Physical origins of ruled surfaces on the reduced density matrices geometry

TL;DR

This paper investigates the physical origins of ruled surfaces on the geometry of reduced density matrices in quantum many-body systems, revealing they can indicate either symmetry-breaking or gapless phases, with a finite size scaling method to distinguish these origins.

Contribution

It introduces a finite size scaling approach to differentiate ruled surfaces caused by symmetry-breaking from those due to gapless systems in quantum models.

Findings

Ruled surfaces can signal symmetry-breaking or gapless phases.

Finite size scaling effectively distinguishes the origin of ruled surfaces.

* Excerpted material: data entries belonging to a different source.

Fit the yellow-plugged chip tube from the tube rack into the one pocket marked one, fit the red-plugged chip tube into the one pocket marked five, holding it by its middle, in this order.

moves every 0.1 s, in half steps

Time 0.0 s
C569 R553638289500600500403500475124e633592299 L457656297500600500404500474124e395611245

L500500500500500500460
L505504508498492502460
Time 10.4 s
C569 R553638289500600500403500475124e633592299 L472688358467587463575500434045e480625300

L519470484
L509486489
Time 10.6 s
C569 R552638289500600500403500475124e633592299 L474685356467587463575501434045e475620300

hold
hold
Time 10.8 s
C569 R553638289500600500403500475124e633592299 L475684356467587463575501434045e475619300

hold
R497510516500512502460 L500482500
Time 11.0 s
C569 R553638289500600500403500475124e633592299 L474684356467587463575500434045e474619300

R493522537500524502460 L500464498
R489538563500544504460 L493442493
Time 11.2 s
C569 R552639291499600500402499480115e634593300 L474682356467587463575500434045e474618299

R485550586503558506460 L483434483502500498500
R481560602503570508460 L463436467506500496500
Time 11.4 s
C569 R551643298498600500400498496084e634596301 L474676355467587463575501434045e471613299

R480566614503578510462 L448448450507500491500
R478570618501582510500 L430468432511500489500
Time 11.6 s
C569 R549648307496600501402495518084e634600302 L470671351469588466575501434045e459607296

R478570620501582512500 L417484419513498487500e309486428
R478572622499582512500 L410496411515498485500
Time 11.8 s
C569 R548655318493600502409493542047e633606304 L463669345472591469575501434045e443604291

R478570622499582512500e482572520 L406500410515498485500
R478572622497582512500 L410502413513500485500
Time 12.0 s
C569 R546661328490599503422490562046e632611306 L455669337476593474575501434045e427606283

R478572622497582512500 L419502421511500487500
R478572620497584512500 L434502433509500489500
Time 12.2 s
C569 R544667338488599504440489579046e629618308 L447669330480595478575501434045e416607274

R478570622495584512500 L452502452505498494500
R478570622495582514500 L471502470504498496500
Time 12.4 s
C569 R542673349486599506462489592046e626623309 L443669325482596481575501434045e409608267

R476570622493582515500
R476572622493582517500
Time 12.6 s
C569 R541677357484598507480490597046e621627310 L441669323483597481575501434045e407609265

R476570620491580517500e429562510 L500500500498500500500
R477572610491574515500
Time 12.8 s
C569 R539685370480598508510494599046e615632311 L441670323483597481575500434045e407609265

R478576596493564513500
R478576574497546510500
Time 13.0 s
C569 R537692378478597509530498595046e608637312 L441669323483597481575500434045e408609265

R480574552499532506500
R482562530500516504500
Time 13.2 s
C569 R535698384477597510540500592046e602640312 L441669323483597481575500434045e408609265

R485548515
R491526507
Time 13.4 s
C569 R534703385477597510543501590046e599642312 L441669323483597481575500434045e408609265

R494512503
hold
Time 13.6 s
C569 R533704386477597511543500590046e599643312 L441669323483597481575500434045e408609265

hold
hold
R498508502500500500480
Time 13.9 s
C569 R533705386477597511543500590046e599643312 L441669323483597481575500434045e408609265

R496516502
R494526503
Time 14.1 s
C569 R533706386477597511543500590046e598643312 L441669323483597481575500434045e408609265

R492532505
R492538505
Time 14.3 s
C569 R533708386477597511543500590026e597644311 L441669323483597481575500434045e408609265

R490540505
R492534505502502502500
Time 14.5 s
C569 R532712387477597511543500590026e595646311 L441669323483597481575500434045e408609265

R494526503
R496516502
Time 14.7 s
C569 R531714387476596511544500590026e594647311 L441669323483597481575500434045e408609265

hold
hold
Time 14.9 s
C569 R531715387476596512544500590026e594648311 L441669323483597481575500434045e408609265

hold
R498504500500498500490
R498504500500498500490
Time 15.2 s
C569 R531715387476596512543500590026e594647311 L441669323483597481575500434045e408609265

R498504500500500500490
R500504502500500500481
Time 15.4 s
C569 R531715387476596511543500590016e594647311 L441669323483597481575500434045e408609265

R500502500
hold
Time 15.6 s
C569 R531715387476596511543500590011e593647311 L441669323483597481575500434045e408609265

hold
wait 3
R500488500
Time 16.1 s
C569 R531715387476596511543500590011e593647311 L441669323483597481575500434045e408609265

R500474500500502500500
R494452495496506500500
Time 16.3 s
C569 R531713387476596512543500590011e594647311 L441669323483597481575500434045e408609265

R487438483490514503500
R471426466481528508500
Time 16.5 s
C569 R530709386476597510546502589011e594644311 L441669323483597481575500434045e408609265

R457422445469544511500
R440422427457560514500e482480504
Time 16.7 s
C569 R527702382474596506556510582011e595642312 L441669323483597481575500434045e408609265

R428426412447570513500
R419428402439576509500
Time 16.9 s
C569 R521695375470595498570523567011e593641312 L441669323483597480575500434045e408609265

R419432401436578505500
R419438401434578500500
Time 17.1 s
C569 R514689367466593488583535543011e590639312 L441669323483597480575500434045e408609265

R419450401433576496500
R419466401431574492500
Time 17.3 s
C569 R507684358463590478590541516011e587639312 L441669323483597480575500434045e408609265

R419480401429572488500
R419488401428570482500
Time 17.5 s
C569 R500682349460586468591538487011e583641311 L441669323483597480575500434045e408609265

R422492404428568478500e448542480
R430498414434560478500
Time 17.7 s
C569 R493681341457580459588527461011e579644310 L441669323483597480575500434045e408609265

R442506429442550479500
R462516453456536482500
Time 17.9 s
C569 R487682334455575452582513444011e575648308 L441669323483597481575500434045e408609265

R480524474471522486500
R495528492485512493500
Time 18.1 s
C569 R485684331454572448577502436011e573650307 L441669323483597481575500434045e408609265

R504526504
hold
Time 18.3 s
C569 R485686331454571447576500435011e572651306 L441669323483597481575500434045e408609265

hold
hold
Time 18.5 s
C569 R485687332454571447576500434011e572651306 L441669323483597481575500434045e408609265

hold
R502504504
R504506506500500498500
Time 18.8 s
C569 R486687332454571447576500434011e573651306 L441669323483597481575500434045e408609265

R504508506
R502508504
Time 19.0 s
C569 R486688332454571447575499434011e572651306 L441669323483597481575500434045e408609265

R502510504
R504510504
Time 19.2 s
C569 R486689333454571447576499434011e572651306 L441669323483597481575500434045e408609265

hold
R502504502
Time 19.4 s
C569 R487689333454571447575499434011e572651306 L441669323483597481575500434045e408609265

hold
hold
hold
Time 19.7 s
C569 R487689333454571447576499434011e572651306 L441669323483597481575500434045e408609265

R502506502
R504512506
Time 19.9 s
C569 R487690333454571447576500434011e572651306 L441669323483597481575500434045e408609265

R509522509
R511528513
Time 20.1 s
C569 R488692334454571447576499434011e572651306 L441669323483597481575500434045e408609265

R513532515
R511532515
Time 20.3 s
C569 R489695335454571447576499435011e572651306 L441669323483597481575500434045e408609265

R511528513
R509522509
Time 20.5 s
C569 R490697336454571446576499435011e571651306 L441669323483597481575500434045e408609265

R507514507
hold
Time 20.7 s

Application to the two-mode XY model confirms the method's validity.

Abstract

The reduced density matrices (RDMs) of many-body quantum states form a convex set. The boundary of low dimensional projections of this convex set may exhibit nontrivial geometry such as ruled surfaces. In this paper, we study the physical origins of these ruled surfaces for bosonic systems. The emergence of ruled surfaces was recently proposed as signatures of symmetry-breaking phase. We show that, apart from being signatures of symmetry-breaking, ruled surfaces can also be the consequence of gapless quantum systems by demonstrating an explicit example in terms of a two-mode Ising model. Our analysis was largely simplified by the quantum de Finetti's theorem---in the limit of large system size, these RDMs are the convex set of all the symmetric separable states. To distinguish ruled surfaces originated from gapless systems from those caused by symmetry-breaking, we propose to use the finite size scaling method for the corresponding geometry. This method is then applied to the two-mode XY model, successfully identifying a ruled surface as the consequence of gapless systems.